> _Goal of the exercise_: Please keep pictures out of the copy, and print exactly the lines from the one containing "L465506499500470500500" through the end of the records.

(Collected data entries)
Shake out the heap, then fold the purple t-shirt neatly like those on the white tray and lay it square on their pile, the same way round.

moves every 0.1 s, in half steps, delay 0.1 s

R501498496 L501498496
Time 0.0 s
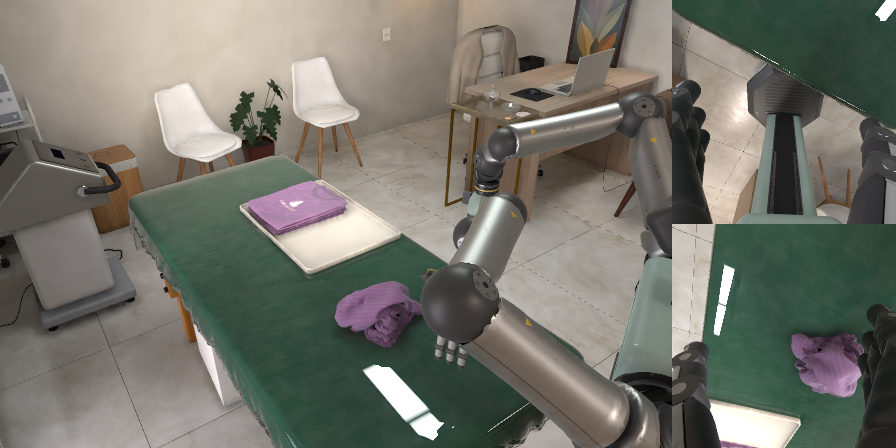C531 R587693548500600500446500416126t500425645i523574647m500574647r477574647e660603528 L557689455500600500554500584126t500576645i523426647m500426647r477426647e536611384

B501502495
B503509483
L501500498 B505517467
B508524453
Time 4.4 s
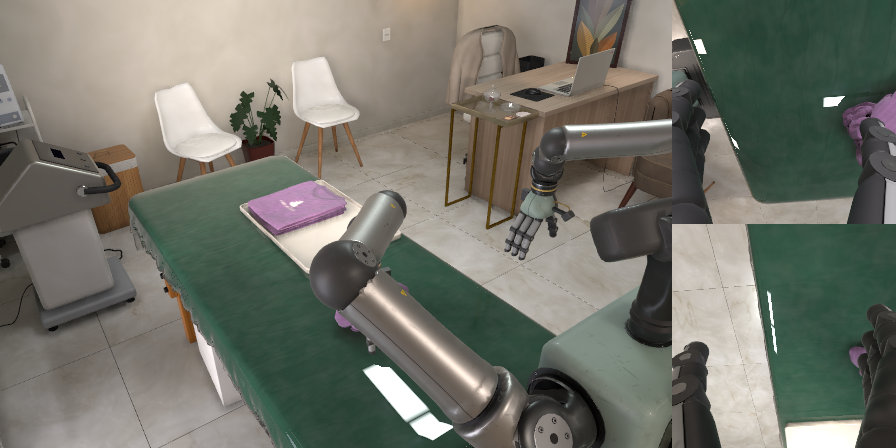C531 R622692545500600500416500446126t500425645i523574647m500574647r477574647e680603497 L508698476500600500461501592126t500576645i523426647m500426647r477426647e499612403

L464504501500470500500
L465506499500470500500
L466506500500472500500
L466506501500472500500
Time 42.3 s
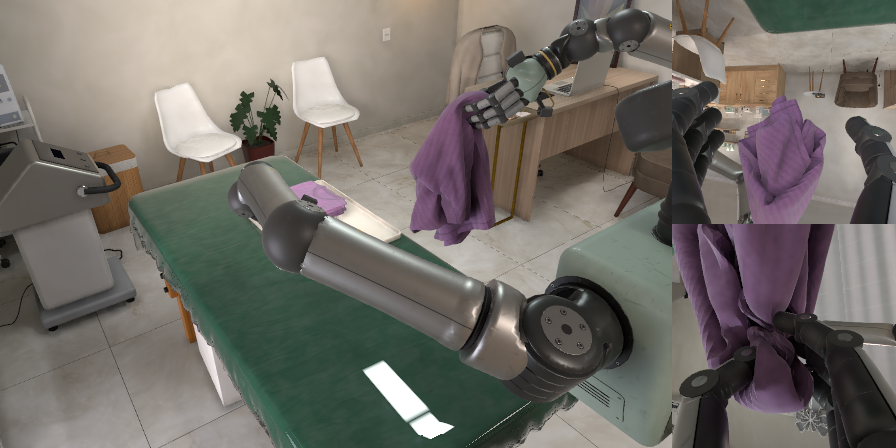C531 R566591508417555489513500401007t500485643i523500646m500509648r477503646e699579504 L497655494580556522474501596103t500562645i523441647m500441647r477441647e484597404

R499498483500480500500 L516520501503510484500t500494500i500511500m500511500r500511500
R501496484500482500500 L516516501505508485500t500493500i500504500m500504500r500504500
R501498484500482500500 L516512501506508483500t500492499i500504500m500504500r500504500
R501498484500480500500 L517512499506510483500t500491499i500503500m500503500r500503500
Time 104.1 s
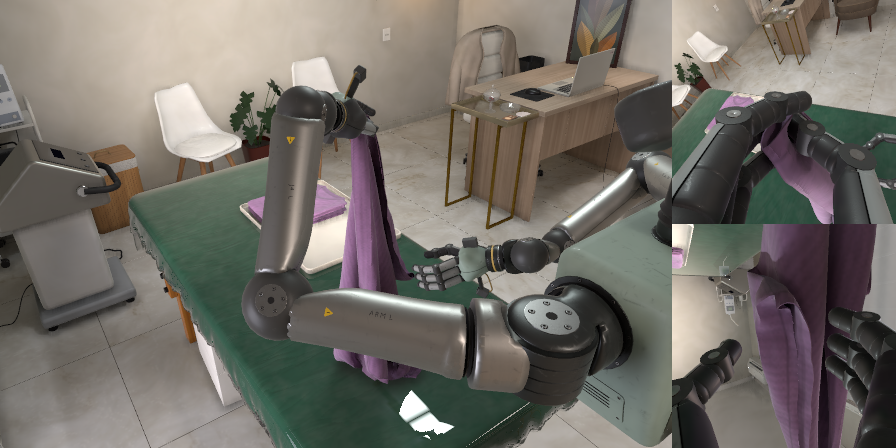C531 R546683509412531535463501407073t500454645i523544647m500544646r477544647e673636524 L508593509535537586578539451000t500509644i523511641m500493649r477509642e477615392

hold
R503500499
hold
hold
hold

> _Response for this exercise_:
L465506499500470500500
L466506500500472500500
L466506501500472500500
Time 42.3 s
C531 R566591508417555489513500401007t500485643i523500646m500509648r477503646e699579504 L497655494580556522474501596103t500562645i523441647m500441647r477441647e484597404

R499498483500480500500 L516520501503510484500t500494500i500511500m500511500r500511500
R501496484500482500500 L516516501505508485500t500493500i500504500m500504500r500504500
R501498484500482500500 L516512501506508483500t500492499i500504500m500504500r500504500
R501498484500480500500 L517512499506510483500t500491499i500503500m500503500r500503500
Time 104.1 s
C531 R546683509412531535463501407073t500454645i523544647m500544646r477544647e673636524 L508593509535537586578539451000t500509644i523511641m500493649r477509642e477615392

hold
R503500499
hold
hold
hold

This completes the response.